Colton laughed, the corner of his mouth turning upward in that adorable way of his. “Well, Iwillbe getting her off on the right foot.” He pulled a tiny yellow T-shirt with the Down South Athletics logo on the front from the package.

“That’s the only brand she’s going to wear, you know that, right?” Leigh teased Meredith. “It’s all her daddy wears.”

“Hey, it might pay for her college,” Meredith said.

Leigh gave her sister a wide grin. “Or her art lessons.”

Meredith broke into a smile in return.

“I actually came up because your mama has come over from the cabin and she’s ready for lunch. The game starts in ten minutes. She’s got all the fixin’s on the table outside.”

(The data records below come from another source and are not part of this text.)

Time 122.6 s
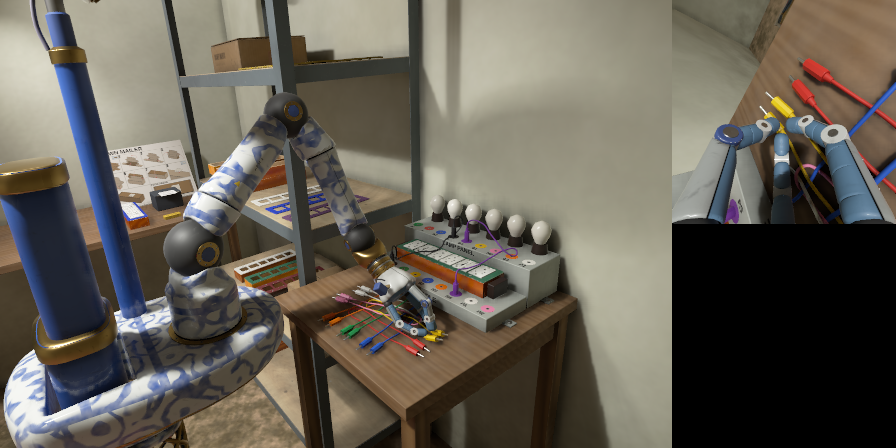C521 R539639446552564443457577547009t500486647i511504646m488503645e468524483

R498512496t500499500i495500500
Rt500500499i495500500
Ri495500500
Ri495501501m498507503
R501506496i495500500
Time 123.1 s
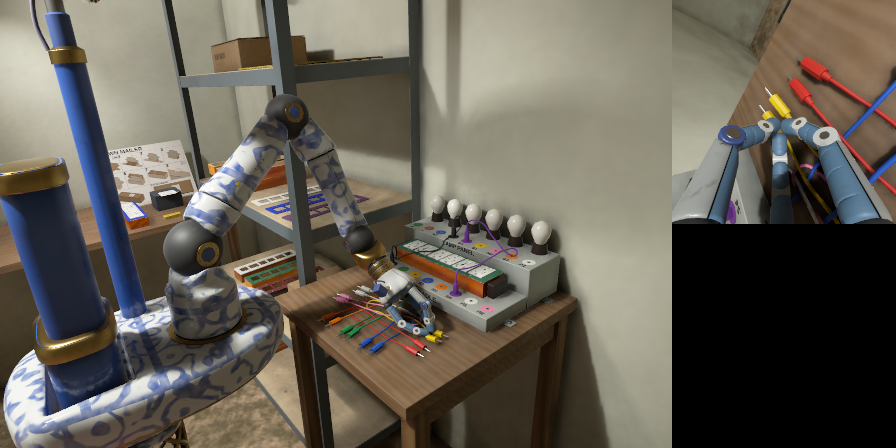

Mama had left her apartment when the lease was up and moved into the cabin full time. She was to retire next year, so she wouldn’t have to drive into Nashville to work for much longer. Meredith flip-flopped between staying with Mama and in the apartment Leigh had vacated in the Emerald Lane office, where her sister loved to paint because she said the natural light was so good. She tried to visit for all the major holidays and a few other times in between.

And for Leigh and Colton’s wedding, in late July of the year before—a big southern affair under the oaks, on an enormous platform in the middle of the cotton fields, her mother and sister at the front in blush silk bridesmaids’ dresses with gardenia bouquets—Meredith had stayed for three glorious weeks.

Her sister had also come right away when Leigh had broken the news that she and Colton were expecting their first child.

With the big football game playing on the widescreen that Colton had installed under their new porch beside the outdoor stone fireplace, they all gathered around the table to have the fish they’d caught off the side of their boat yesterday, with vegetables and fresh pie they’d bought from their friends at the local market. Elvis had settled at Meredith’s feet.

Leigh stepped out from under the porch onto the deck to soak in the sunshine. When she looked up, through the window she could see the butterflies that Meredith had painted—Nan’s talent that had been passed to another generation—and Leigh knew that her grandmother could see it all from up above: her whole family.Whole.